Liu Yang, Gao Xinbo, Han Jungong, Shao Ling
IEEE Trans Cybern. 2023 Jun;53(6):3794-3805. doi: 10.1109/TCYB.2022.3164142. Epub 2023 May 17.
Zero-shot learning (ZSL) aims to classify unseen samples based on the relationship between the learned visual features and semantic features. Traditional ZSL methods typically capture the underlying multimodal data structures by learning an embedding function between the visual space and the semantic space with the Euclidean metric. However, these models suffer from the hubness problem and domain bias problem, which leads to unsatisfactory performance, especially in the generalized ZSL (GZSL) task. To tackle such a problem, we formulate a discriminative cross-aligned variational autoencoder (DCA-VAE) for ZSL. The proposed model effectively utilizes a modified cross-modal-alignment variational autoencoder (VAE) to transform both visual features and semantic features obtained by the discriminative cosine metric into latent features. The key to our method is that we collect principal discriminative information from visual and semantic features to construct latent features which contain the discriminative multimodal information associated with unseen samples. Finally, the proposed model DCA-VAE is validated on six benchmarks including the large dataset ImageNet, and several experimental results demonstrate the superiority of DCA-VAE over most existing embedding or generative ZSL models on the standard ZSL and the more realistic GZSL tasks.

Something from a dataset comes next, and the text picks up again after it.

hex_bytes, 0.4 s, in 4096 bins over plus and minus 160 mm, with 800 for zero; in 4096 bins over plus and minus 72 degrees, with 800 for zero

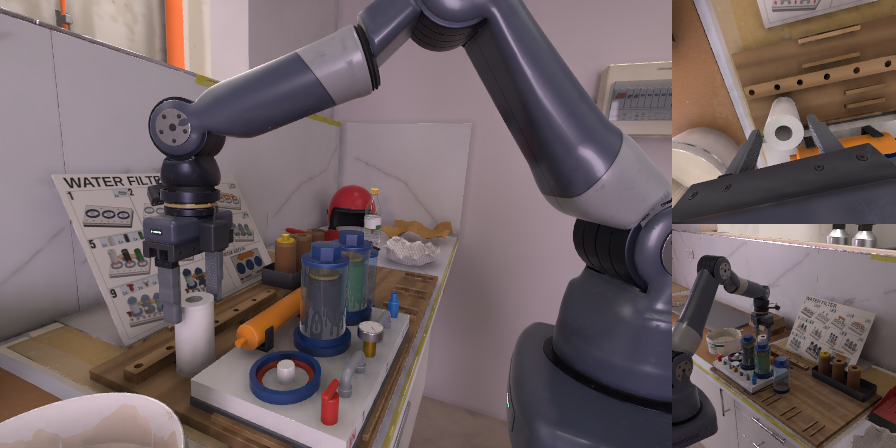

零样本学习(ZSL)旨在基于所学视觉特征和语义特征之间的关系对未见样本进行分类。传统的ZSL方法通常通过学习具有欧几里得度量的视觉空间和语义空间之间的嵌入函数来捕获潜在的多模态数据结构。然而,这些模型存在枢纽性问题和域偏差问题,这导致性能不尽人意,尤其是在广义ZSL(GZSL)任务中。为了解决此类问题,我们为ZSL制定了一种判别式交叉对齐变分自编码器(DCA-VAE)。所提出的模型有效地利用了一种改进的跨模态对齐变分自编码器(VAE),将通过判别余弦度量获得的视觉特征和语义特征都转换为潜在特征。我们方法的关键在于,我们从视觉和语义特征中收集主要判别信息,以构建包含与未见样本相关的判别多模态信息的潜在特征。最后,在包括大型数据集ImageNet在内的六个基准上对所提出的模型DCA-VAE进行了验证,一些实验结果证明了DCA-VAE在标准ZSL和更实际的GZSL任务上优于大多数现有的嵌入或生成式ZSL模型。